Prince Joon used to be a close friend of Ellen, Sei-Ann's mother and the Countess Antoweif. Upon death, Ellen made Prince Joon promise to give her pendant with the family insignia (a sign of the owner's status as the head of the Antoweif family) to her daughter Ashley. Although Ashley was supposedly found dead of disease, the girl was a double that is common among noble families-and Joon eventually discovered that Sei-Ann is in fact Ashley.

Because of his promise, Joon loses the claim to the throne-something that he had been virtually guaranteed of due to his mother's high status prior to becoming queen. He seeks to revive the Antoweif house, marry Sei-Ann, and claim the title of Crown Prince. He reveals that the treason plot of the Antoweif house had actually been a plot against the power and prestige of the Antoweif House, which rivaled that of the Royal House itself. Prince Joon wants to marry Sei-ann, and Sei-ann doesn't agree to marry Prince Joon.

Prince Yu-Jen

The third prince and Prince Joon's younger brother. He can be feminine at times and at seeing Sei-Ann at first sight he kissed her on his own intentions. There are two children that live in his room; he is known as a gay male in the palace until he takes an interest in Sei-Ann, something that the ministers encourage for the prince.
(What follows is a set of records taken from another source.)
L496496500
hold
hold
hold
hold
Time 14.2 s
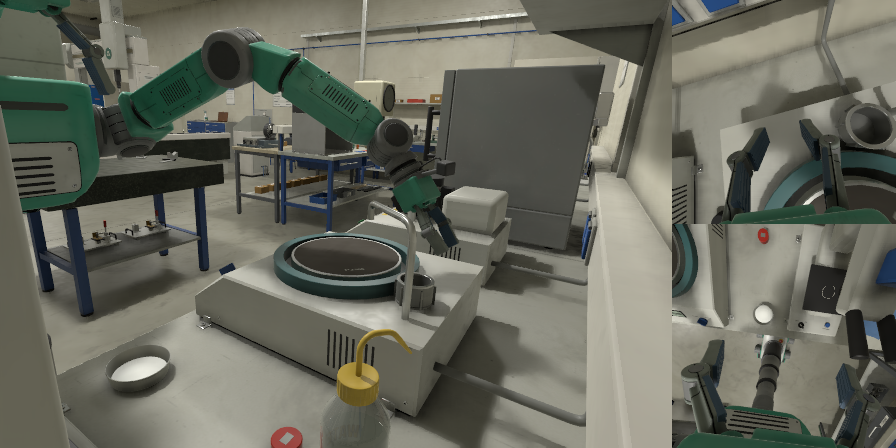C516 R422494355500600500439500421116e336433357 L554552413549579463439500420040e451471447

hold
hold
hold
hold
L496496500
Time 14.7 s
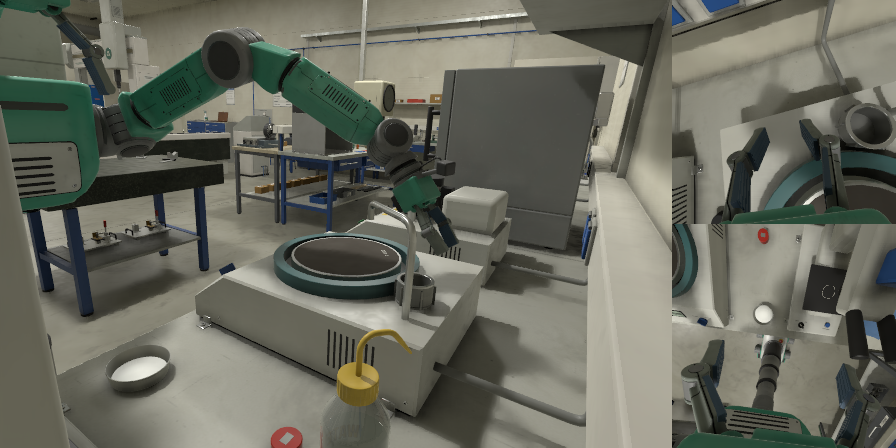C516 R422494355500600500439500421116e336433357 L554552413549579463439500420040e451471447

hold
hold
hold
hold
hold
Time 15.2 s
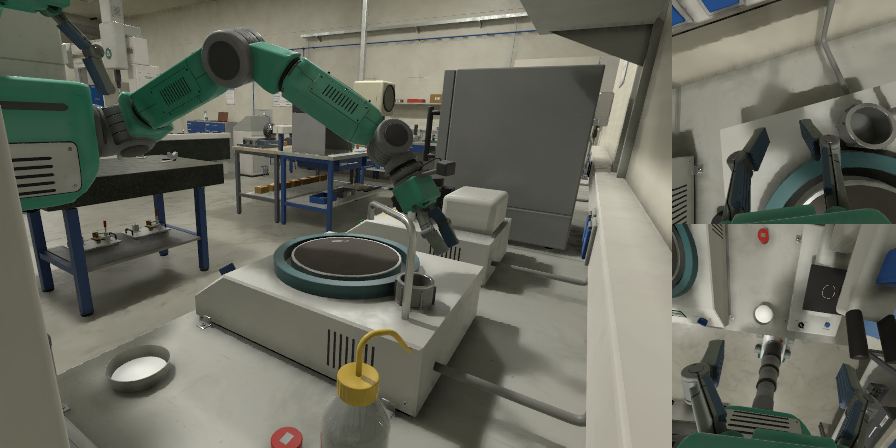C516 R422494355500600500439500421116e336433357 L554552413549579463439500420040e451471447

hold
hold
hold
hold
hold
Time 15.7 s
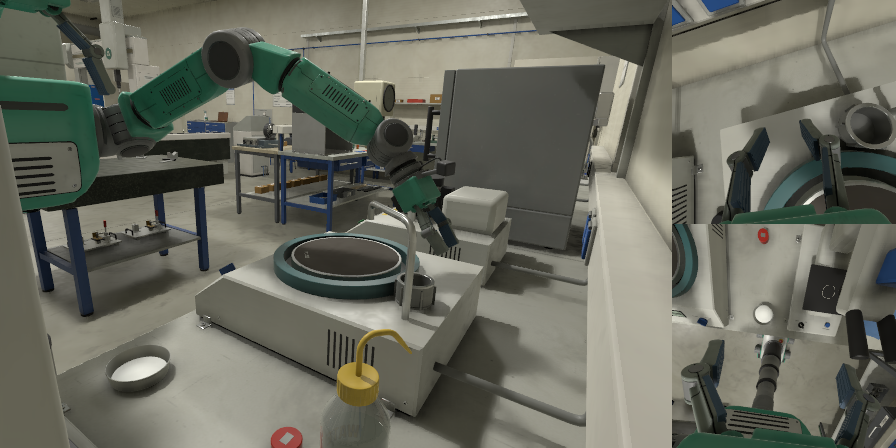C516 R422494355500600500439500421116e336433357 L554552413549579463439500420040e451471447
Yu-Jen acts as Sei-Ann's rescuer and silent guard, facilitated by his seemingly silly and carefree demeanor. Yu-Jen never takes a side in the plot, choosing to play the middle man between his two elder brothers. He acts in the best interests of Sei-Ann foremost, and then his brothers. He once claimed that he loves Sei-Ann even if she is not Ashley.

Rona

Sei-Ann's closest friend. Like Sei-Ann, she is also a maid in Beck-Ja's household. She wears round glasses and helps Sei-Ann periodically throughout the plot, frequently coming to Sei-Ann's aid by bringing one of the princes. In the later chapters, she became the personal maid of an influential noble named Kira instead of Sei-Ann.

Kira/Keira Lucheren

An influential noble, a particular friend of Prince Joon. Her influence is quite strong in the royal family that she can order all three princes to set aside their work to spend time with her. She also sees to Sei-Ann accompanying them on a horseback ride out in the country. It is said that she is a crown princess and is first introduced as a boy.

==Volume Details==
There are three volumes published by Infinity Studios. The left side of the jacket cover of the book has an introduction by Hee Eun Kim and a Pin-Up poster came with the first volume. In Korea, the series has been concluded at five volumes.